Prawda, że ładny portret? Państwo profesorostwo krakowskiego Uniwersytetu Jagiellońskiego Markowscy. Nie, to nie moja rodzina, ale mój ulubiony portret z ręki Józefa Peszki, krakowskiego malarza, ucznia wielkiego Smuglewicza. Peszkę znamy głównie jako portrecistę dworskiego (seria portretów uczestników Sejmu Wielkiego, wizerunki rodzin polskiej arystokracji), malarza scen historycznych oraz małych akwarel rodzajowych z architekturą na tle pejzażu.
Wspominałem już wcześniej (https://guttowie.blogspot.com/2014/11/warszawa-prapradziadka-aleksandra-od.html) o kolekcji obrazów Józefa Peszki, znajdującej się w warszawskim mieszkaniu mojego prapradziadka. Była to kolekcja na tyle znacząca, że została uwzględniona w "Słowniku malarzów polskich" Rastawieckiego z 1851 roku. Rastawiecki na pewno był w tym salonie i widział obrazy, gdyż opisuje je jak naoczny świadek.

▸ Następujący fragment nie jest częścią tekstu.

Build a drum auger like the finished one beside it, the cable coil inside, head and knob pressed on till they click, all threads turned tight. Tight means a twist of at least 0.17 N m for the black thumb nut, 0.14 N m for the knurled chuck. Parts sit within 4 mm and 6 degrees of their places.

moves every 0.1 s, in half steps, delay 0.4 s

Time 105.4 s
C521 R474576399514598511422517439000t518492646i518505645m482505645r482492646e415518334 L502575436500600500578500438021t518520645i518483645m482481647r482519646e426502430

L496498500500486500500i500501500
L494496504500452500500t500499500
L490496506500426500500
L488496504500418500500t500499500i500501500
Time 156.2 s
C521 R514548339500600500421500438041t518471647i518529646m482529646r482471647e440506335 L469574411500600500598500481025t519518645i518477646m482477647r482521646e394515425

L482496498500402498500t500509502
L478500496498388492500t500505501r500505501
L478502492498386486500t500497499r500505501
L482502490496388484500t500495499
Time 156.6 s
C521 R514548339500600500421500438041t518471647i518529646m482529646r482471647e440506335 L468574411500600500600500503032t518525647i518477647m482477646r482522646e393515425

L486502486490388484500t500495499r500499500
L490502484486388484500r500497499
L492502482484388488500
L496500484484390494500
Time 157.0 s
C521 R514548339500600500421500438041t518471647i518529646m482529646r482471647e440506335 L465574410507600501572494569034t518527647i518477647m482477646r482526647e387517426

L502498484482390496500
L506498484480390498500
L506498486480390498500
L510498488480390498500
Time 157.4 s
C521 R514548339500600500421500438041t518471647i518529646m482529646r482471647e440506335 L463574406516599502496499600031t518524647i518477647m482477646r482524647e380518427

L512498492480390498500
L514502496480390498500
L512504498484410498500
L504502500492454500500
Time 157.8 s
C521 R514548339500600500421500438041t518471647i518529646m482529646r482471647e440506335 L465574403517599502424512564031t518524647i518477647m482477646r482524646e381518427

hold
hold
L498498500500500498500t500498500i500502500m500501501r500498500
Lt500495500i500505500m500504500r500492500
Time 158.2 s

No cóż, pradziadek musiał być wielbicielem tego malarza, pomyślałem. Ale gdy nieco niżej znalazłem kolejny zbiór obrazów Peszki, tym razem w Wilnie w salonie Mikołaja i Anny z Guttów Malinowskiej, już czułem, że to nie może być przypadek.
Wygląda na to, że rodzinę Guttów i rodzinę Peszków łączyła jakaś więź bliższa niż tylko admiracja dla sztuki. Chwileczkę, rzućmy okiem na akt urodzenia prapradziadka Aleksandra, wpisany w księdze urodzeń parafii luterańskiej w Wilnie w 1802 roku:
Ojciec to George Gutt aptekarz (medyk). Matką jest Theresia Gutt z domu (geborene) Fischer, a wśród świadków frau Josepha Peszkin - Józefa Peszkowa! Kim była dla Guttów Józefa Peszkowa, że poproszono ją o tę przysługę - przyjaciółką domu, a może krewną?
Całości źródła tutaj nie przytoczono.